Step six : Grounding
When you are ungrounded, it’s very hard to get a handle on your abilities. The key to grounding is self-confidence. When you doubt yourself, you will rarely be secure or grounded. This can occur when you doubt your feelings, feel that you don’t belong somewhere or take someone else’s point of view over yours.
Self-doubt is the nemesis of the Empath. They cannot afford to allow it if they wish to live a happy life and use their abilities to help others and their own path.
Whatever you do, do it with conviction. Whatever you do, make sure it matches your feelings. If it feels wrong, don’t do it.
And whatever you do, don’t get stuck in a mindset that you feel you have the answers. Nothing is absolute as everything is always changing. Always be open to new ways and new perceptions. If you become stuck, you can not only stall your growth, but lead an increasingly miserable existence.

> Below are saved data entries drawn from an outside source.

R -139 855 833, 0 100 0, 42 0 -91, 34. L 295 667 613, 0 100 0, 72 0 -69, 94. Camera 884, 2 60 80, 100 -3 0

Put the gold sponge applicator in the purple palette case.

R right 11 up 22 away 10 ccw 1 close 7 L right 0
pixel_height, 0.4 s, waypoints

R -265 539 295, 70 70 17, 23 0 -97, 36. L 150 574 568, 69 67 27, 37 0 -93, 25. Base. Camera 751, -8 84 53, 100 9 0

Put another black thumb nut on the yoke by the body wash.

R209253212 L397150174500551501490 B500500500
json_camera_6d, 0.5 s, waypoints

Always allow change, but always make sure that change is in line with who you are. All change it good, even though it may seem tragic or horrible at the time. Remember, we often can’t see the forest for the trees.
Step seven : Creating
And by that, I mean take back your creating power and letting it work for you, rather than letting others create your reality for you. We are all creators, in spite of what others may believe. We have the power and abilities to create a reality that is amazing and wonderful.
We are always creating with every thought and action. We do not realize it, though. Then when things turn out horribly, we do not understand that it was ourselves that created it.
We do this in so many unwitting ways. We believe we are not good enough. That we do not deserve to be happy. That we are not worthy of riches, fame and success. That we are not capable of doing the things others can do.
But truth is: We are. We have exactly what we need in order to achieve what we came here for. It may not seem that way, but free dictates that you must have it, otherwise it would not be free will.
So remember, every thought, action and state of being is creative. Watch everything you think and say. Even simple words such as: ‘I’m sick and tired of this’ will eventually create a reality where you really are sick and tired. And you will not see it as something you created. You’ll simply see it as validation for what you’ve been saying all along.
Choose to take back your creative power. Choose to take reasonability for your life and circumstances. You are not there by chance. Nothing is random (unless you believe that it is, in which case you are choosing a random existence.)
Choose to be an amazing Empath that can life a joyful and prosperous life with full control over their abilities.
As always, choose wisely.
© 2014 The Knowing (Just Be, Are You An Empath) (Reviewed & edited by Denise Mijatovic (BSc).)